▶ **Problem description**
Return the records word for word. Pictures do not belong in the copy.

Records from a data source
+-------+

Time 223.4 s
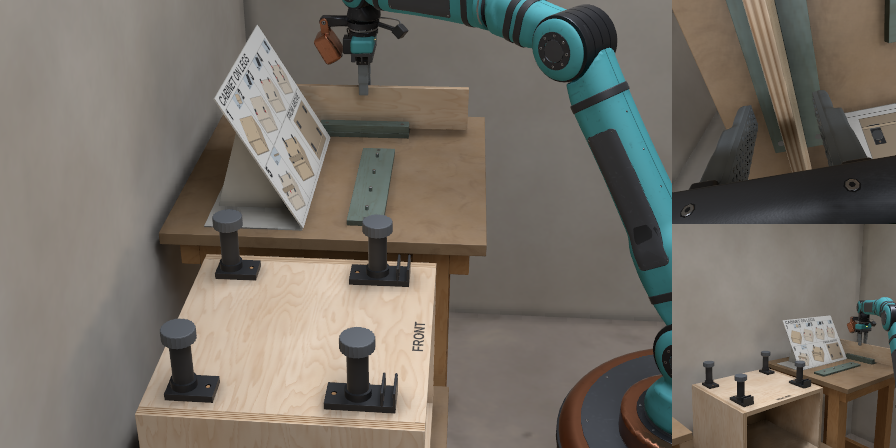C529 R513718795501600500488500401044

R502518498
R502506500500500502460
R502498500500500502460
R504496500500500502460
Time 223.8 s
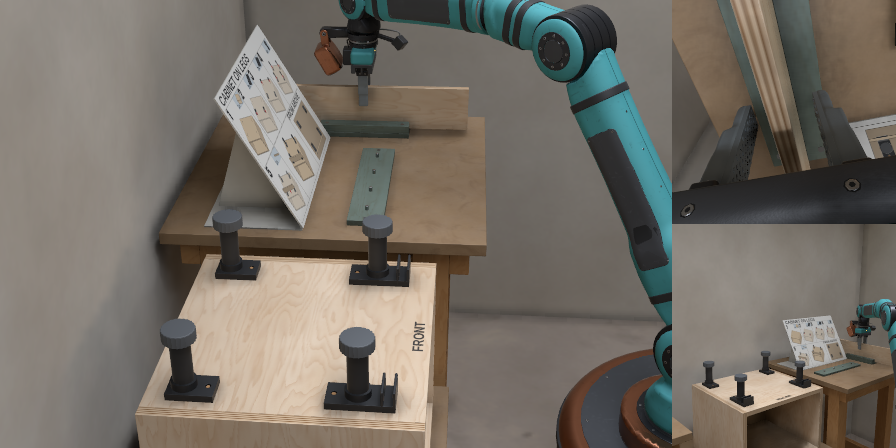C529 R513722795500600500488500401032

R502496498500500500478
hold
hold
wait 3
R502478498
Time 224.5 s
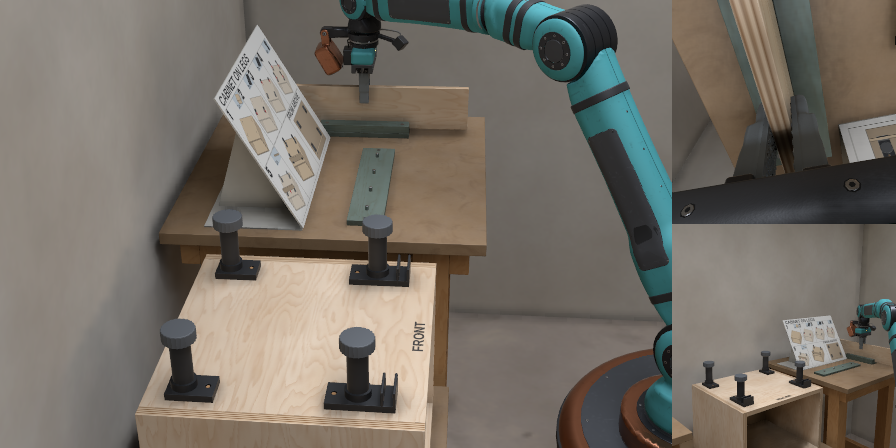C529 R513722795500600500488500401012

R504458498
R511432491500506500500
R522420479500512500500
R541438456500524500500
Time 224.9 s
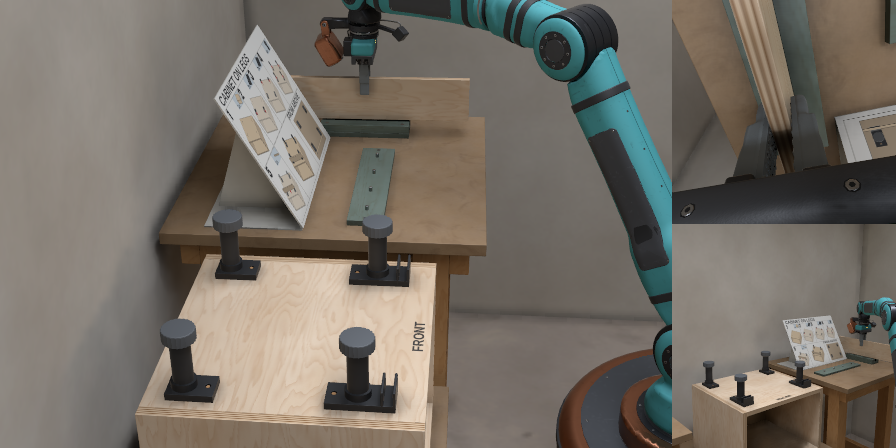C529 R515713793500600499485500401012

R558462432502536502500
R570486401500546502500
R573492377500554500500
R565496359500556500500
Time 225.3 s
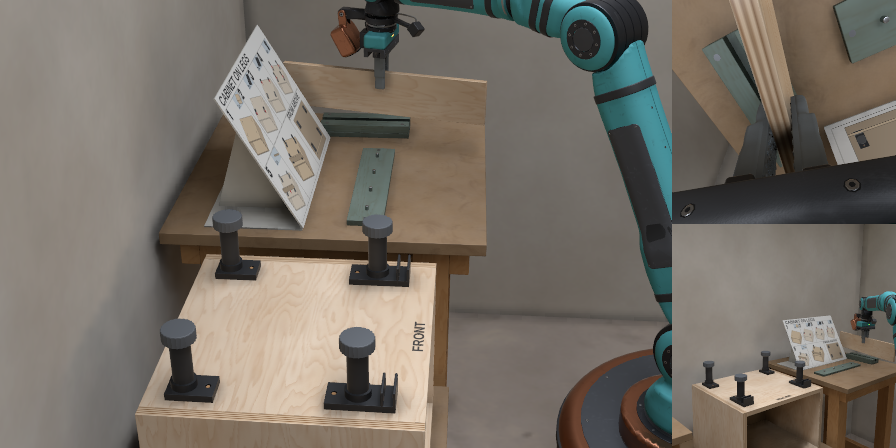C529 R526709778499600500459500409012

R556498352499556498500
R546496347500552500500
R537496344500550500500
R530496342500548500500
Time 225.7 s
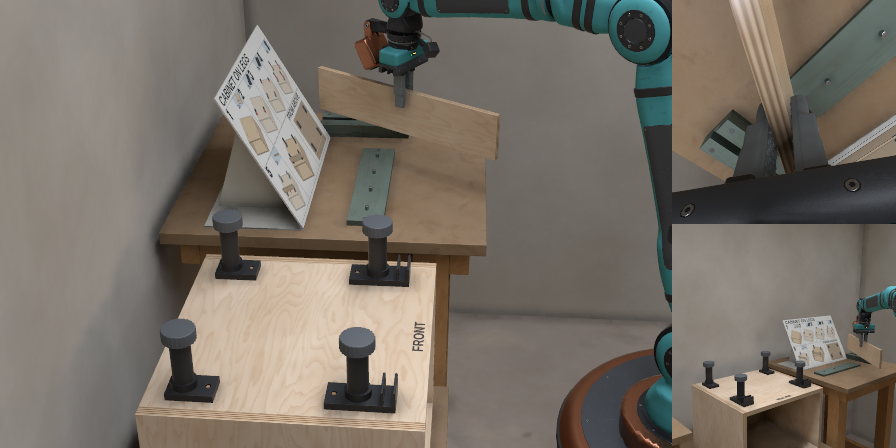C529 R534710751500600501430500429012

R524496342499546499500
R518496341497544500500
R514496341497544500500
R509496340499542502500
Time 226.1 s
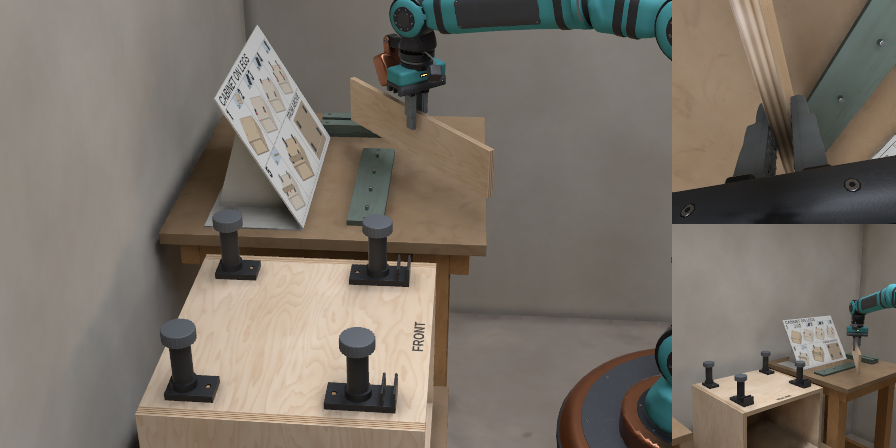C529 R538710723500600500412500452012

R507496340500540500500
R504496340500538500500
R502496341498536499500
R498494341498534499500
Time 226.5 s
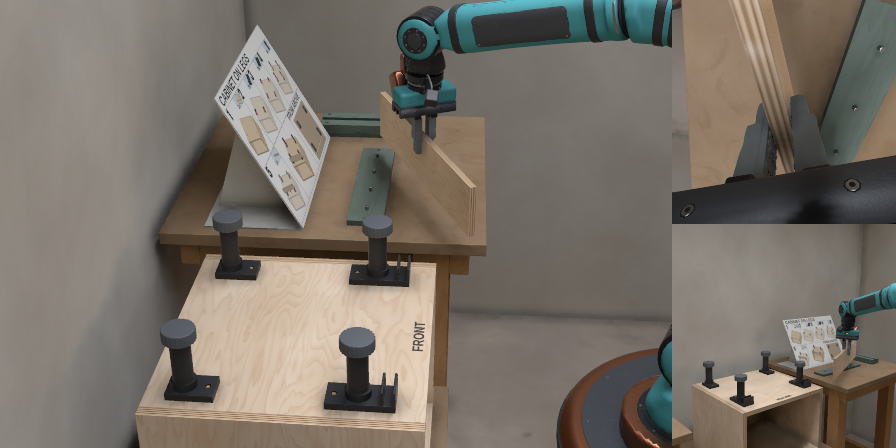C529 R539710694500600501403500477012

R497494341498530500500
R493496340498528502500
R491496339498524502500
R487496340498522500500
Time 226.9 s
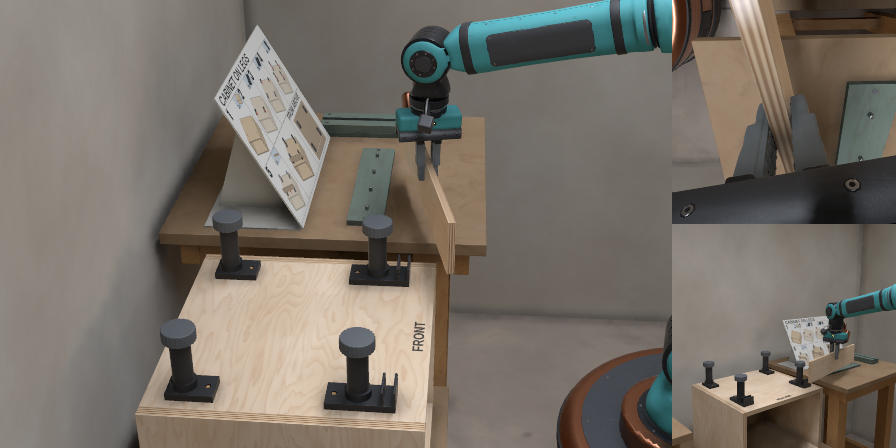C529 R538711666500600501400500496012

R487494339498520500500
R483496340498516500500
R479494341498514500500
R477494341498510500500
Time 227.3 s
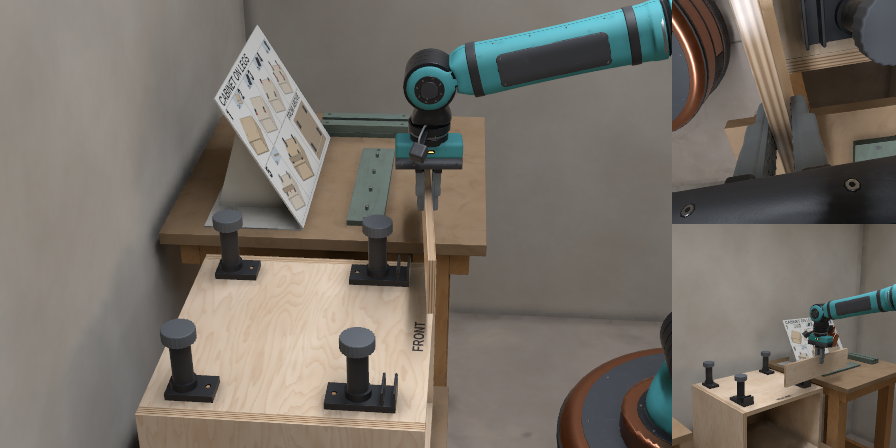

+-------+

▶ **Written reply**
Time 223.4 s
C529 R513718795501600500488500401044

R502518498
R502506500500500502460
R502498500500500502460
R504496500500500502460
Time 223.8 s
C529 R513722795500600500488500401032

R502496498500500500478
hold
hold
wait 3
R502478498
Time 224.5 s
C529 R513722795500600500488500401012

R504458498
R511432491500506500500
R522420479500512500500
R541438456500524500500
Time 224.9 s
C529 R515713793500600499485500401012

R558462432502536502500
R570486401500546502500
R573492377500554500500
R565496359500556500500
Time 225.3 s
C529 R526709778499600500459500409012

R556498352499556498500
R546496347500552500500
R537496344500550500500
R530496342500548500500
Time 225.7 s
C529 R534710751500600501430500429012

R524496342499546499500
R518496341497544500500
R514496341497544500500
R509496340499542502500
Time 226.1 s
C529 R538710723500600500412500452012

R507496340500540500500
R504496340500538500500
R502496341498536499500
R498494341498534499500
Time 226.5 s
C529 R539710694500600501403500477012

R497494341498530500500
R493496340498528502500
R491496339498524502500
R487496340498522500500
Time 226.9 s
C529 R538711666500600501400500496012

R487494339498520500500
R483496340498516500500
R479494341498514500500
R477494341498510500500
Time 227.3 s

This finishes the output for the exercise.